Sunday, June 21, 2009
Bad Bike Week- Part 2
Thursday, June 18, 2009
Bad Bike Week- Part 1
Wednesday, June 3, 2009
PCT- Paid Chill Time
Saturday, May 30, 2009
Flash Fiction: The Liars Address
THE LIARS ADDRESS
The horrid winter wind pushed and pressed against the hallowed hall on the night of the Grand Cezar’s annual Liars Address in the Kingdom of Truthavia. The thousand Senators leapt to their feet when their fearless and god-filled chief marched in past them. This son of privilege with the prestigious university pedigree walked through the Dome of Justice in full military regalia. His cape flapped behind him and a shimmering constellation of medals from wars that the Cezar dreamed up glinted in the harsh light above them. Some of the Senators ached and clawed at the chance to speak and hurl their words at their fear-filled and godless Cezar, words that would cause the devil to curdle and heave. But their tongues had long ago been severed and locked away in the Treason Chest which was outstandingly displayed in the Justice Dome’s foyer. Instead they applauded wildly and threw flower petals beneath his feet.

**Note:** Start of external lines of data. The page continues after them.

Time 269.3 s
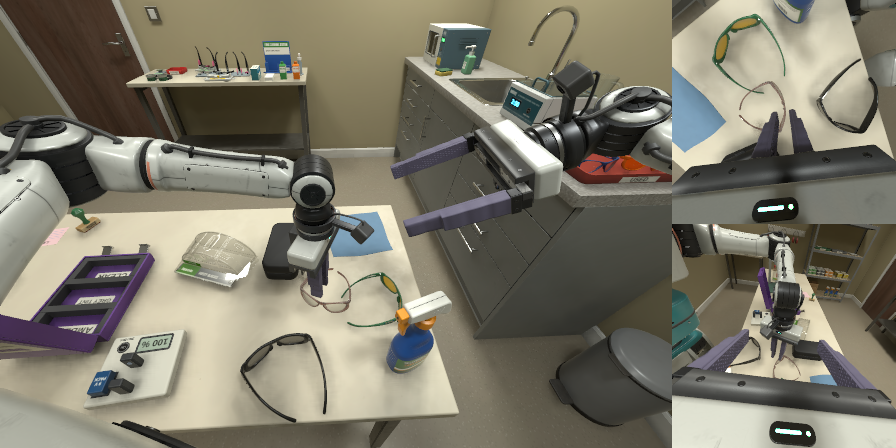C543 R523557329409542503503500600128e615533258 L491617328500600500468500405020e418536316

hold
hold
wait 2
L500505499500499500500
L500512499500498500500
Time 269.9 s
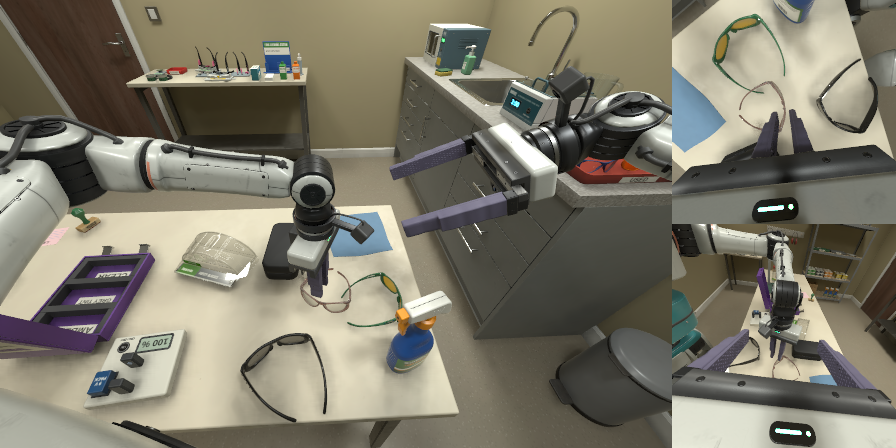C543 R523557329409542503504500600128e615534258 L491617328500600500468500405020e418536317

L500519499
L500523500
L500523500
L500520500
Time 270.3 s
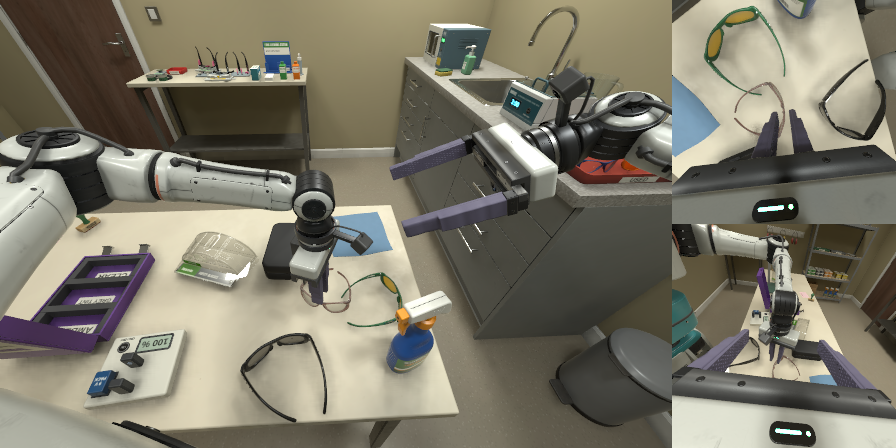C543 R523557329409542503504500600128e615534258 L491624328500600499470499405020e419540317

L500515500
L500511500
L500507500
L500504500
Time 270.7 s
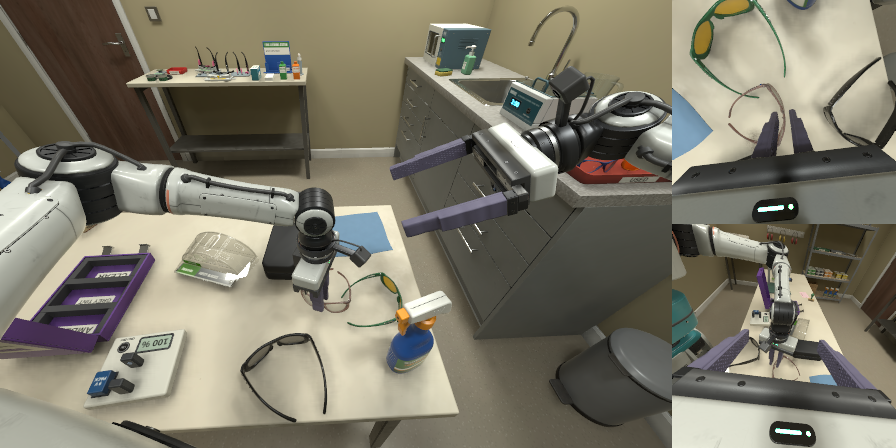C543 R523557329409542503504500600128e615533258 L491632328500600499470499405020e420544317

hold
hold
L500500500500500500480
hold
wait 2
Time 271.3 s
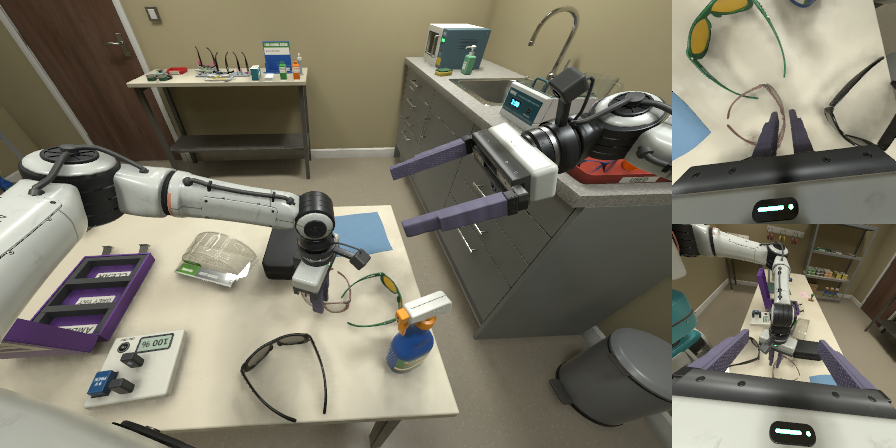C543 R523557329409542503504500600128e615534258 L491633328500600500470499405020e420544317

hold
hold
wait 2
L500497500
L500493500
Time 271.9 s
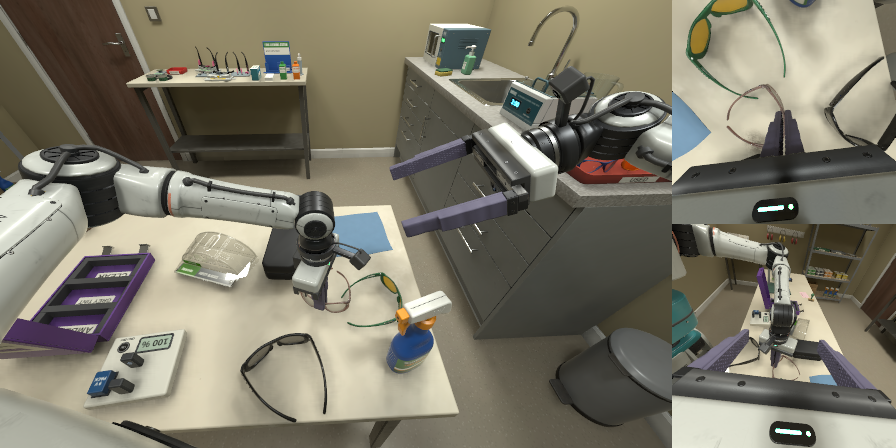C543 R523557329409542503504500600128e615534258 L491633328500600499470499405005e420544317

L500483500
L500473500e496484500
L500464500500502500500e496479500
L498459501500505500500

“The plenty of summer is upon us.” The Grand Cezar bellowed to his encircled comrades and civic leaders. “And the subjects who praise our names out there in the gentle sun are basking in glorious bounty.” The wind outside gave up a hungry howl so deafening that it drowned out the screams of the men-with-minds-made-wolf who shivered in rags as they crept around the tarnished Hall. There was no more wood to burn against the cold, but they still clutched axes in their tired arms and continued their march inward.

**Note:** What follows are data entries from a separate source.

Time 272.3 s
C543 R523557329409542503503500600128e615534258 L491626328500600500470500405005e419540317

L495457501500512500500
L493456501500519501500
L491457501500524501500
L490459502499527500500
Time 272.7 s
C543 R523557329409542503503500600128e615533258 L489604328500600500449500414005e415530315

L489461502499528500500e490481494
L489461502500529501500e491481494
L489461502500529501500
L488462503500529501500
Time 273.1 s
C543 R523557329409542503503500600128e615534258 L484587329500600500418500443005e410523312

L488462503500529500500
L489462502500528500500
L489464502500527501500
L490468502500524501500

“But the vultures-“ The Cezar “still hate us for their own failures in the face of our God-given success. They see the full faces and radiant smiles upon the citizens of Truthonia and they can only feel envy and hate. But as we have done time and time again we rain the ethereal fires of the skies down upon them when they dare molest our citizens or defile the earth within our borders.”
Boys who’d survived long enough to wear the badge of Men stood upright on the Hall’s barren lawns. They could set their rag-wrapped paws on the frozen Earth. Neither rain now snow would fall in Truthakia any longer, and the dry earth froze hard and gave them a clear path to toward prey.
Their fathers eyes had once shimmered the faint glow of hope upon holding a child who dared to live and breathe in this infertile domain. Those fathers were long gone. They’d reached the grounds just past the borders of their wasteland, to scrape a little chaff from the plentiful fields beyond. They’d stumbled and staggered back with just enough in their hands to fill the young mouths that wailed for them but were cut down far too far away.
They sent only their ghosts in their stead.
“Our children look upon us-“ The Cezar “and see the light of Gods illuminating their paths. And with wisdom and compassion, they will carry our prosperity over to our backwards and lost neighbor. He who lives in dirt and knows no reason for why he walks beneath Her benevolent sun and drinks from Her bountiful streams.”
Mothers still found a way to feed these fatherless boys from the roots and the bits that she pulled from the unyielding earth. In time these wailing things learned to stand on two legs, and when their mouths could form words, they could finally give voice to the scratching and clawing in their bellies the tears that poured from their reddened eyes. And when the pain-filled wail of “why” echoed through their empty homes, the mothers sucked in their lips between toothless mouths, and pointed to the dome that stood high and lonesome above them all.
“The wells of innovation that fuel our industries-” The Cezar “will never run dry. The spark of genius that glows in the minds of our people will always reign supreme.”
So the sons of the fathers made their own trek. Not outward in hope like the fathers had once made, but inward in wrath, like the beasts that this winter had turned them.
“And those who falter and stumble and fall around us-”
They had saved the only strength that their gaunt frames could muster to chop down the doors that kept them from their masters.
“Can always turn to the light of the Civilization of Truthistan-”
And the Senators offered their necks willingly to the men’s hand-held guillotines.
“For the United People of Truth will always welcome the heathen pilgrims with open arms, for as long as our Empire shall last.”
And the medals burst from the coat of the Grand Cezar and clattered to the ground as the uniform was ripped from his god like body. He was ripped naked and torn about by the skeletal phalanx. An army of hunger and hate taking their long owed birthright from the well-nourished flesh.